IMPORTANT: Some datasets are specialised, so need high-level computer skills to use them.
Determine the quality and uncertainty of the data behind the dataset
As well as quality controlling data, it is important to understand how the datasets were generated and what this means for how they are used. Considerations include:
- The inputs – what data went into it and the quality of those data (e.g. a gridded temperature surface may only use a few station records for a whole island)
- How gaps are filled – gaps in time or space can be filled using various statistical methods. These methods may involve the use of simultaneous values at nearby stations to calculate an estimated value for that missing data time.
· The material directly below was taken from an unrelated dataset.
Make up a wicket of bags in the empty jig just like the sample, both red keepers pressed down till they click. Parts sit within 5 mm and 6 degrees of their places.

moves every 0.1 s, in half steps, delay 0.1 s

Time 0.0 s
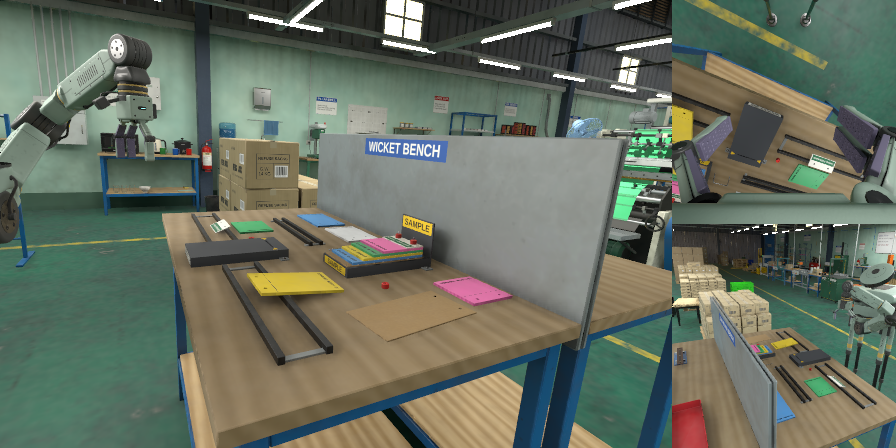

For some variables, gaps in the data might be filled based on other variables, for instance, humidity can be calculated from the minimum temperature and solar radiation can be calculated from extraterrestrial radiation which is a function of geographic location and the Julian day (see examples here). The users need to be aware of the pros and cons of the method being used and understand all related caveats.
Datasets with few inputs, poor quality inputs or large gaps to fill should be treated as having lower confidence, and this should be noted.
IMPORTANT: Use the simplest dataset available that covers the required range of relevant climate variables.